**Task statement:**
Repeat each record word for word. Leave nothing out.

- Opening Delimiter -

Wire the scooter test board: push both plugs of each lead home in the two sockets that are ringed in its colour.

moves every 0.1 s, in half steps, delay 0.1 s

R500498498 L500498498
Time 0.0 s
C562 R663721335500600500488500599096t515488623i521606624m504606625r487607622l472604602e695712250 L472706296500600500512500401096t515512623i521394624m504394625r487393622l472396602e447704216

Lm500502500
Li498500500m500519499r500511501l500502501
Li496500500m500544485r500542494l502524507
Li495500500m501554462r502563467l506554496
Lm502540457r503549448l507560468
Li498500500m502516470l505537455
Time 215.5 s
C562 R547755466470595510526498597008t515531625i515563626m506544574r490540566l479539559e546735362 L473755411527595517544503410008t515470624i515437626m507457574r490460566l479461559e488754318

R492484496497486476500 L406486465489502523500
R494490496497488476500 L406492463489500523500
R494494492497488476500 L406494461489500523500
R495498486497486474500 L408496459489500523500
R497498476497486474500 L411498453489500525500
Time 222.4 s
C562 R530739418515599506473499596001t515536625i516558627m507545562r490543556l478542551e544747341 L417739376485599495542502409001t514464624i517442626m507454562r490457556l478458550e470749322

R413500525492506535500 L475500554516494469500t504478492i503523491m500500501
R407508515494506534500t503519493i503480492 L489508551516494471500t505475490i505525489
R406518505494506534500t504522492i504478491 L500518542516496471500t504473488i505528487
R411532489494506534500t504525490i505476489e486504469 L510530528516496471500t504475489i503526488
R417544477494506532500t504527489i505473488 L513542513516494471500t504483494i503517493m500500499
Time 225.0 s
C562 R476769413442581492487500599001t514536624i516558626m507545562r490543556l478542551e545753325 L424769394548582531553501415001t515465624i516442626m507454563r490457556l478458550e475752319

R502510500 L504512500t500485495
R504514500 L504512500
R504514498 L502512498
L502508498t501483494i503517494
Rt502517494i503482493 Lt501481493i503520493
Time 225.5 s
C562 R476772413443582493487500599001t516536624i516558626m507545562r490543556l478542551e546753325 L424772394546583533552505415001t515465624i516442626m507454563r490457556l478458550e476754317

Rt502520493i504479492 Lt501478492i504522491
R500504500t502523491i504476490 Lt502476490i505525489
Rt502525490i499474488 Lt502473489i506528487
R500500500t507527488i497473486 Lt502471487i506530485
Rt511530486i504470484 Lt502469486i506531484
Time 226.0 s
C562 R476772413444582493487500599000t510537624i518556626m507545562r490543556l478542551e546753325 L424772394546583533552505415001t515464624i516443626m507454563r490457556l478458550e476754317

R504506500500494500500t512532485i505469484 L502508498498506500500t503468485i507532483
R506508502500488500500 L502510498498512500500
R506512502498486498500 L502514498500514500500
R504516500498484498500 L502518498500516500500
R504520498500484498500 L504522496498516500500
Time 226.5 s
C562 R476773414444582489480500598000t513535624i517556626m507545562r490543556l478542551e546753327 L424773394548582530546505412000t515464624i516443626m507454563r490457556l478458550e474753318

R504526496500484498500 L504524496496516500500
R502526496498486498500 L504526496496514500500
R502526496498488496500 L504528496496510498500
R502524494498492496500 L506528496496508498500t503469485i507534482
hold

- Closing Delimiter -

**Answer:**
Wire the scooter test board: push both plugs of each lead home in the two sockets that are ringed in its colour.

moves every 0.1 s, in half steps, delay 0.1 s

R500498498 L500498498
Time 0.0 s
C562 R663721335500600500488500599096t515488623i521606624m504606625r487607622l472604602e695712250 L472706296500600500512500401096t515512623i521394624m504394625r487393622l472396602e447704216

Lm500502500
Li498500500m500519499r500511501l500502501
Li496500500m500544485r500542494l502524507
Li495500500m501554462r502563467l506554496
Lm502540457r503549448l507560468
Li498500500m502516470l505537455
Time 215.5 s
C562 R547755466470595510526498597008t515531625i515563626m506544574r490540566l479539559e546735362 L473755411527595517544503410008t515470624i515437626m507457574r490460566l479461559e488754318

R492484496497486476500 L406486465489502523500
R494490496497488476500 L406492463489500523500
R494494492497488476500 L406494461489500523500
R495498486497486474500 L408496459489500523500
R497498476497486474500 L411498453489500525500
Time 222.4 s
C562 R530739418515599506473499596001t515536625i516558627m507545562r490543556l478542551e544747341 L417739376485599495542502409001t514464624i517442626m507454562r490457556l478458550e470749322

R413500525492506535500 L475500554516494469500t504478492i503523491m500500501
R407508515494506534500t503519493i503480492 L489508551516494471500t505475490i505525489
R406518505494506534500t504522492i504478491 L500518542516496471500t504473488i505528487
R411532489494506534500t504525490i505476489e486504469 L510530528516496471500t504475489i503526488
R417544477494506532500t504527489i505473488 L513542513516494471500t504483494i503517493m500500499
Time 225.0 s
C562 R476769413442581492487500599001t514536624i516558626m507545562r490543556l478542551e545753325 L424769394548582531553501415001t515465624i516442626m507454563r490457556l478458550e475752319

R502510500 L504512500t500485495
R504514500 L504512500
R504514498 L502512498
L502508498t501483494i503517494
Rt502517494i503482493 Lt501481493i503520493
Time 225.5 s
C562 R476772413443582493487500599001t516536624i516558626m507545562r490543556l478542551e546753325 L424772394546583533552505415001t515465624i516442626m507454563r490457556l478458550e476754317

Rt502520493i504479492 Lt501478492i504522491
R500504500t502523491i504476490 Lt502476490i505525489
Rt502525490i499474488 Lt502473489i506528487
R500500500t507527488i497473486 Lt502471487i506530485
Rt511530486i504470484 Lt502469486i506531484
Time 226.0 s
C562 R476772413444582493487500599000t510537624i518556626m507545562r490543556l478542551e546753325 L424772394546583533552505415001t515464624i516443626m507454563r490457556l478458550e476754317

R504506500500494500500t512532485i505469484 L502508498498506500500t503468485i507532483
R506508502500488500500 L502510498498512500500
R506512502498486498500 L502514498500514500500
R504516500498484498500 L502518498500516500500
R504520498500484498500 L504522496498516500500
Time 226.5 s
C562 R476773414444582489480500598000t513535624i517556626m507545562r490543556l478542551e546753327 L424773394548582530546505412000t515464624i516443626m507454563r490457556l478458550e474753318

R504526496500484498500 L504524496496516500500
R502526496498486498500 L504526496496514500500
R502526496498488496500 L504528496496510498500
R502524494498492496500 L506528496496508498500t503469485i507534482
hold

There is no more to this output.